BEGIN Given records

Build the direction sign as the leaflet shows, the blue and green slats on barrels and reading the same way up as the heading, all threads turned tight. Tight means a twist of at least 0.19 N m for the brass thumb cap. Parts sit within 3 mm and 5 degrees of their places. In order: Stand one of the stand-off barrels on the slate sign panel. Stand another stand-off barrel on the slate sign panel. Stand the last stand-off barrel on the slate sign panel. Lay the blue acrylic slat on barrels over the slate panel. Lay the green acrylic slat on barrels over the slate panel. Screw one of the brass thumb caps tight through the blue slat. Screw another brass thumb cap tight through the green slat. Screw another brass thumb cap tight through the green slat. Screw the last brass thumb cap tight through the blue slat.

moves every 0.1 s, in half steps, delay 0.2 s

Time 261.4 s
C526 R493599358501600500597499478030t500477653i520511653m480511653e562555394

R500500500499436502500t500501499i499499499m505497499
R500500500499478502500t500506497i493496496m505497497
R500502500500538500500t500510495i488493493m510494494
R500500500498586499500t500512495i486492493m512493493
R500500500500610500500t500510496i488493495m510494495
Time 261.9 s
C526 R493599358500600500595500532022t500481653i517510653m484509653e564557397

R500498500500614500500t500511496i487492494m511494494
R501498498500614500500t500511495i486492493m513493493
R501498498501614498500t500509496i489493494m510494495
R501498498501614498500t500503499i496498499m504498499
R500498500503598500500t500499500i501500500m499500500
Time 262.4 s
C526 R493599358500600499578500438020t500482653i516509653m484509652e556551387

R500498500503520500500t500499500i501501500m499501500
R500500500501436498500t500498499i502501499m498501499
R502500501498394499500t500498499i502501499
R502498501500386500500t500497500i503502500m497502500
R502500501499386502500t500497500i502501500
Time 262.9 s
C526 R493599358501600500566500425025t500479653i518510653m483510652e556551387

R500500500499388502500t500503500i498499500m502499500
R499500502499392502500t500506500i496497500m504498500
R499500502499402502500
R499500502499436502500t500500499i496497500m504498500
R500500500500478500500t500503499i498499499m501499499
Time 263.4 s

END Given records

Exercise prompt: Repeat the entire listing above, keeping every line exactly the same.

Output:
Build the direction sign as the leaflet shows, the blue and green slats on barrels and reading the same way up as the heading, all threads turned tight. Tight means a twist of at least 0.19 N m for the brass thumb cap. Parts sit within 3 mm and 5 degrees of their places. In order: Stand one of the stand-off barrels on the slate sign panel. Stand another stand-off barrel on the slate sign panel. Stand the last stand-off barrel on the slate sign panel. Lay the blue acrylic slat on barrels over the slate panel. Lay the green acrylic slat on barrels over the slate panel. Screw one of the brass thumb caps tight through the blue slat. Screw another brass thumb cap tight through the green slat. Screw another brass thumb cap tight through the green slat. Screw the last brass thumb cap tight through the blue slat.

moves every 0.1 s, in half steps, delay 0.2 s

Time 261.4 s
C526 R493599358501600500597499478030t500477653i520511653m480511653e562555394

R500500500499436502500t500501499i499499499m505497499
R500500500499478502500t500506497i493496496m505497497
R500502500500538500500t500510495i488493493m510494494
R500500500498586499500t500512495i486492493m512493493
R500500500500610500500t500510496i488493495m510494495
Time 261.9 s
C526 R493599358500600500595500532022t500481653i517510653m484509653e564557397

R500498500500614500500t500511496i487492494m511494494
R501498498500614500500t500511495i486492493m513493493
R501498498501614498500t500509496i489493494m510494495
R501498498501614498500t500503499i496498499m504498499
R500498500503598500500t500499500i501500500m499500500
Time 262.4 s
C526 R493599358500600499578500438020t500482653i516509653m484509652e556551387

R500498500503520500500t500499500i501501500m499501500
R500500500501436498500t500498499i502501499m498501499
R502500501498394499500t500498499i502501499
R502498501500386500500t500497500i503502500m497502500
R502500501499386502500t500497500i502501500
Time 262.9 s
C526 R493599358501600500566500425025t500479653i518510653m483510652e556551387

R500500500499388502500t500503500i498499500m502499500
R499500502499392502500t500506500i496497500m504498500
R499500502499402502500
R499500502499436502500t500500499i496497500m504498500
R500500500500478500500t500503499i498499499m501499499
Time 263.4 s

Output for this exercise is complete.